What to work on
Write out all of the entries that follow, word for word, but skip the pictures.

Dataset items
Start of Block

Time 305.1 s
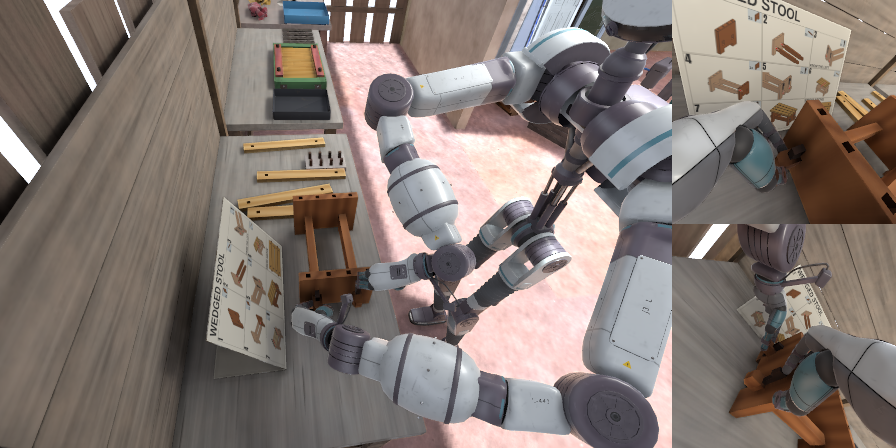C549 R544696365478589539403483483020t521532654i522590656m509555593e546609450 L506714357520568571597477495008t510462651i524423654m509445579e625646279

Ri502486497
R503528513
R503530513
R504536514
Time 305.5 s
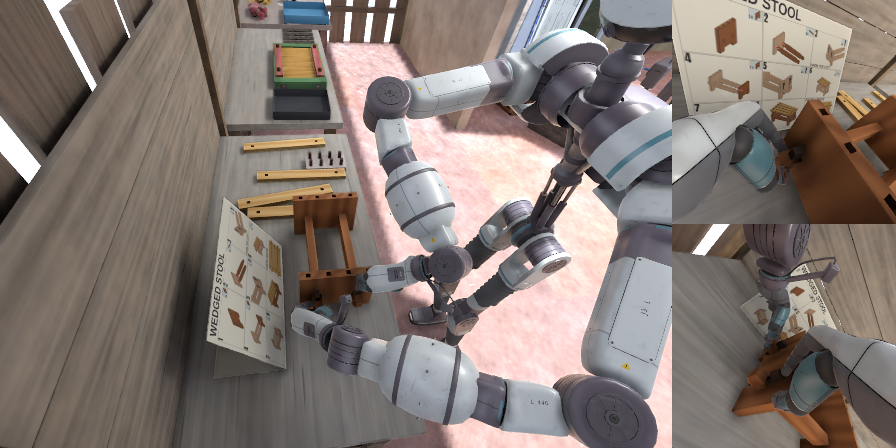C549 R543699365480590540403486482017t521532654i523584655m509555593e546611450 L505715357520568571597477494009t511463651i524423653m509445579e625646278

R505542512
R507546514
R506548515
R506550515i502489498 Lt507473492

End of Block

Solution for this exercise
Time 305.1 s
C549 R544696365478589539403483483020t521532654i522590656m509555593e546609450 L506714357520568571597477495008t510462651i524423654m509445579e625646279

Ri502486497
R503528513
R503530513
R504536514
Time 305.5 s
C549 R543699365480590540403486482017t521532654i523584655m509555593e546611450 L505715357520568571597477494009t511463651i524423653m509445579e625646278

R505542512
R507546514
R506548515
R506550515i502489498 Lt507473492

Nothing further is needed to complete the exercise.